Structural, electronic, mechanical, optical, and thermodynamic properties of novel quaternary oxychalcogenide LaCuTeO for optoelectronic applications
摘要
We present a comprehensive first-principles study of the newly proposed quaternary oxychalcogenide LaCuTeO with tetragonal P4/nmm symmetry, combining ab initio DFT calculations to explore its potential for optoelectronic applications. Using the full-potential linearized augmented plane wave (FP-LAPW) method within the WIEN2k code, we systematically investigated the structural, electronic, elastic, optical, and thermodynamic properties. The optimized lattice parameters are a = b = 4.101 Å and c = 9.062 Å with a bulk modulus of 108.33 GPa, confirming excellent structural stability. Phonon dispersion calculations reveal dynamic stability with no imaginary frequencies. Electronic band structure calculations using LDA and LDA + U (U = 6 eV) predict a direct bandgap of 0.999 eV and 1.324 eV, respectively, suitable for visible-to-near-infrared optoelectronic and photovoltaic applications.
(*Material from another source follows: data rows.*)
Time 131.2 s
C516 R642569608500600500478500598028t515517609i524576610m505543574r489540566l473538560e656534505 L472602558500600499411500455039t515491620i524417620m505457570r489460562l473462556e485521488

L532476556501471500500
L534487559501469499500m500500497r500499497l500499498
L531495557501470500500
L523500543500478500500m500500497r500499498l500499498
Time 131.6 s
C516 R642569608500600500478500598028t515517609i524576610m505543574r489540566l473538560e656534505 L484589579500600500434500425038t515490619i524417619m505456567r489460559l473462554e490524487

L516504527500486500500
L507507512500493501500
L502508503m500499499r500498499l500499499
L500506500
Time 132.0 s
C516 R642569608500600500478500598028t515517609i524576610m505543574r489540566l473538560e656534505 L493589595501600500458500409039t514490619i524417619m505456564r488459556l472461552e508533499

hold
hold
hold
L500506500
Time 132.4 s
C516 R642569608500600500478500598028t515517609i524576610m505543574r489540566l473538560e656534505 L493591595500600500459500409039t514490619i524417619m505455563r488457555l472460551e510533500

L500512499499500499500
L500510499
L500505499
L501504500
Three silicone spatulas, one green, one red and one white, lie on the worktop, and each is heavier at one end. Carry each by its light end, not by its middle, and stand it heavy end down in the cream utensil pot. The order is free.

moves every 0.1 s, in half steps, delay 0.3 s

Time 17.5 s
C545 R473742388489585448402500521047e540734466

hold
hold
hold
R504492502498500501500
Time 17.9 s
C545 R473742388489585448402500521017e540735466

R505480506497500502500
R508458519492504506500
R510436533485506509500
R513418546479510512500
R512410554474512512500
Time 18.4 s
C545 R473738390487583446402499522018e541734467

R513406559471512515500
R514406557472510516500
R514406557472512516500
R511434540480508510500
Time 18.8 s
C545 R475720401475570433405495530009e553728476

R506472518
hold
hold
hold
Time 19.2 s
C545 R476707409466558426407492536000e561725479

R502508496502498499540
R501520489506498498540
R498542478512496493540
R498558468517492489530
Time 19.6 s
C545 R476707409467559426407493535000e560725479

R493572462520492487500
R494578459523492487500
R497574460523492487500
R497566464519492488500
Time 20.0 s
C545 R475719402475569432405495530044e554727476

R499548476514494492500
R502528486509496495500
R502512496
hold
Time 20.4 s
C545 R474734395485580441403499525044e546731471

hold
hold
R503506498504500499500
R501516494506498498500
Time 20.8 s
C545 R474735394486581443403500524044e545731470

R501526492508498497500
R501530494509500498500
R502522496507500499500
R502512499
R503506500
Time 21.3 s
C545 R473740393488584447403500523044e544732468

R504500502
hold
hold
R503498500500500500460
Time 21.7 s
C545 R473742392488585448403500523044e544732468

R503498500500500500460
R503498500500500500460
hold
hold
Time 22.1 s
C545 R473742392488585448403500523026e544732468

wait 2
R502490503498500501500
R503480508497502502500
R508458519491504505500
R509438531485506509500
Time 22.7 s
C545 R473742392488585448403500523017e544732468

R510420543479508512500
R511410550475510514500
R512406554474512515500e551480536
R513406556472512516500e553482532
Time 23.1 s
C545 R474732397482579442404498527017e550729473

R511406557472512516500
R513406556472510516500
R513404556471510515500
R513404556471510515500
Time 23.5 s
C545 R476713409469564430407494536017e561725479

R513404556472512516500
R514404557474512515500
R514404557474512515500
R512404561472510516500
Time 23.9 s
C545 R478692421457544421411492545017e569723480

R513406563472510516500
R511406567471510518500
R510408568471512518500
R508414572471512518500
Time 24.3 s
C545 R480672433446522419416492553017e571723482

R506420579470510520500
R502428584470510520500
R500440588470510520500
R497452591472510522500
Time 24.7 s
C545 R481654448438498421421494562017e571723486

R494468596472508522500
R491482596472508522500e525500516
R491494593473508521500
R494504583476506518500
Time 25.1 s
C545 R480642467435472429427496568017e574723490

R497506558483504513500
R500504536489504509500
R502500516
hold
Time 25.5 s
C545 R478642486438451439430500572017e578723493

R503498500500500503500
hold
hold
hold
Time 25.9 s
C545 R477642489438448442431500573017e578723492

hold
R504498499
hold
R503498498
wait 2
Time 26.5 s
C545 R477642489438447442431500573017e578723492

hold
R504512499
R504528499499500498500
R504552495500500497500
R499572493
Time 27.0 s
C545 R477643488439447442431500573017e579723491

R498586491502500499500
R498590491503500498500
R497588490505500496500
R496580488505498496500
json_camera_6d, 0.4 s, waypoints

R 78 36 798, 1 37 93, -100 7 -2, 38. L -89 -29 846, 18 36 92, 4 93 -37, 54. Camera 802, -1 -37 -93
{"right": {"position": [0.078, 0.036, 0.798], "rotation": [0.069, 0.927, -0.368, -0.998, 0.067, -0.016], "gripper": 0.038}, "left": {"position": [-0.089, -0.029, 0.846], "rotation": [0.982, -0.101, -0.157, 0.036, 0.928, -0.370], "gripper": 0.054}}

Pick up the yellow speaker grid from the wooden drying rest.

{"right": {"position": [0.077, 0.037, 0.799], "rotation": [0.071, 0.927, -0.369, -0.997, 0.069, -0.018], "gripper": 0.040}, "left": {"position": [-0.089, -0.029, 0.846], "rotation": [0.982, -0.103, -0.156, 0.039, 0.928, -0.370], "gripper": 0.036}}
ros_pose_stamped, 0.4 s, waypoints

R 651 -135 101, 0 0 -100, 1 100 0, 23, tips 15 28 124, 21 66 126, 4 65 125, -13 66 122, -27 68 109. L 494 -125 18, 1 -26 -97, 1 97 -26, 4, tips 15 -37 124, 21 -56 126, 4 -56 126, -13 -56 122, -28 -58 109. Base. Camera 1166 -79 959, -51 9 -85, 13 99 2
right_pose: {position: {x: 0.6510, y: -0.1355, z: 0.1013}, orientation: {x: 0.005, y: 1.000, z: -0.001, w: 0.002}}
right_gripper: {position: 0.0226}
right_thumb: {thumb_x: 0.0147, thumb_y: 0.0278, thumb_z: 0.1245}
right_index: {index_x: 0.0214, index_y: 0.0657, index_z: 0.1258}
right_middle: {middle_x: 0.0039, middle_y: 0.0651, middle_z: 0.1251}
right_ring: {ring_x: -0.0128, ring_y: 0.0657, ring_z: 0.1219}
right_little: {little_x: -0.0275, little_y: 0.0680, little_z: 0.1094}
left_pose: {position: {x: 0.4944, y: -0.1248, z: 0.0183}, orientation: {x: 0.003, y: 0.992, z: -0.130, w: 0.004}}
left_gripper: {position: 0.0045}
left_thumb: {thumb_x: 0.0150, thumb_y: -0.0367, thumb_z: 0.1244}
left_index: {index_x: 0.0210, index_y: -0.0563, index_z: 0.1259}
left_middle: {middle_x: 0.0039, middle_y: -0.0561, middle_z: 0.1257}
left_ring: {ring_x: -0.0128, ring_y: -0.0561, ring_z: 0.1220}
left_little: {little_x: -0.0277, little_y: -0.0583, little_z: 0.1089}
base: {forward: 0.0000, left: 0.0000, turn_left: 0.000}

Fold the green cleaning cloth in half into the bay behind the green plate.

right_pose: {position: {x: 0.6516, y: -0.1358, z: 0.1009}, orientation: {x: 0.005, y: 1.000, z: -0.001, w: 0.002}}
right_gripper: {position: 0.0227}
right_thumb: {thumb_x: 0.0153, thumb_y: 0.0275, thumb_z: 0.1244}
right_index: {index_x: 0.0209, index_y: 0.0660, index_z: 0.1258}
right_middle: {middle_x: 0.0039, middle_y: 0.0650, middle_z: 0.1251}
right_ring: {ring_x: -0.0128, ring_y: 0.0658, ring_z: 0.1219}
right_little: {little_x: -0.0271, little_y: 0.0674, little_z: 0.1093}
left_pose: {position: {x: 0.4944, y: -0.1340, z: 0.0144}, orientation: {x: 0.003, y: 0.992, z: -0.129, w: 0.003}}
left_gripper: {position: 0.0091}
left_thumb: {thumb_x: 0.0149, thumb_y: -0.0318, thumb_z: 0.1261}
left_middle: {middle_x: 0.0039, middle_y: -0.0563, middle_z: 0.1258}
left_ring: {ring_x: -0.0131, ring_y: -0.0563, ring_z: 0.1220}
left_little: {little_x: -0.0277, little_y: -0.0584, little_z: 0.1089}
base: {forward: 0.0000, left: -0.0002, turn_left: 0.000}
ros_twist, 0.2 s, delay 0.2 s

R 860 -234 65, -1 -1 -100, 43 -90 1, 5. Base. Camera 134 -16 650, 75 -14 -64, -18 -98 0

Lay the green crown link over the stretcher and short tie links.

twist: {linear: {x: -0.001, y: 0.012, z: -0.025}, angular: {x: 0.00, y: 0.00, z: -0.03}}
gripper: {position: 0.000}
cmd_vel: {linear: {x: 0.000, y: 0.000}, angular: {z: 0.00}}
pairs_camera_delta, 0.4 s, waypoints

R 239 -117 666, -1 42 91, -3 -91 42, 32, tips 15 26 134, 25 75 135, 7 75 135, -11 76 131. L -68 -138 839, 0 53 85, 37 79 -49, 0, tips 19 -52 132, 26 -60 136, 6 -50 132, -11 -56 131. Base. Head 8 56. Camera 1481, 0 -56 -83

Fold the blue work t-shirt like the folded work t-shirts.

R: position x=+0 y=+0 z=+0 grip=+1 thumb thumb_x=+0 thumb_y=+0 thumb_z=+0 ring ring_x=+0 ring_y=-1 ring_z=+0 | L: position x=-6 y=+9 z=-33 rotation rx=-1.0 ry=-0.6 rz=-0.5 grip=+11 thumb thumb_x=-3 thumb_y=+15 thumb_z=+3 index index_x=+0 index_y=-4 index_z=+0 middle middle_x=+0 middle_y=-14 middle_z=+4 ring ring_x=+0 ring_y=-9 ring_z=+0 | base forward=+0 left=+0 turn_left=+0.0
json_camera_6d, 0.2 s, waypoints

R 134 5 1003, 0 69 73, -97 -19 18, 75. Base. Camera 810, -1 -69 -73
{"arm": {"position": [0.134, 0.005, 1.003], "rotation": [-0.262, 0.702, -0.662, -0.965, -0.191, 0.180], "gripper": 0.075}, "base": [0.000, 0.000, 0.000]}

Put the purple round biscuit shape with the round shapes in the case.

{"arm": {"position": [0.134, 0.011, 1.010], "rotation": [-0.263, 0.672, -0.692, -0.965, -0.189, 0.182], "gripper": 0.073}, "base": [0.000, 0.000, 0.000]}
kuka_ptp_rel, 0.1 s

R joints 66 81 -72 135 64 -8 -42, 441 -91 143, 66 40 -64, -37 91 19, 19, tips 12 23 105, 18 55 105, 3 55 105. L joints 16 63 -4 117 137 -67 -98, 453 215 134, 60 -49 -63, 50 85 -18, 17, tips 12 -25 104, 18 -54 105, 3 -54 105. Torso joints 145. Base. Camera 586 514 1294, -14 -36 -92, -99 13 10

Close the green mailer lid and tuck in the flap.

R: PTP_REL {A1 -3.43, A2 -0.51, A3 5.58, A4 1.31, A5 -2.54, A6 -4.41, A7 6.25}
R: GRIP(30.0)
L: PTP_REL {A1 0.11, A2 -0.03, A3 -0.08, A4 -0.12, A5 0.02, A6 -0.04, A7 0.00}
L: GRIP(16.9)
The elastic constants satisfy all mechanical stability criteria with a universal anisotropy index of 4.58 and Vickers hardness of 24.70 GPa (Chen model), indicating significant mechanical resilience. Optical properties demonstrate strong absorption in the visible-UV range with refractive indices of 3.253 (nxx) and 3.061 (nzz) at zero frequency, suggesting promising applications in photovoltaic and photocatalytic devices. Thermodynamic analysis shows heat capacity approaching the Dulong–Petit limit (99.45 J/mol·K) at high temperatures. Furthermore, the calculated electronic and optical characteristics reveal favorable carrier transport properties and strong light–matter interaction, highlighting the suitability of LaCuTeO for efficient solar energy harvesting and optoelectronic device performance. Our comprehensive computational study establishes LaCuTeO as a promising multifunctional material for next-generation optoelectronic technologies.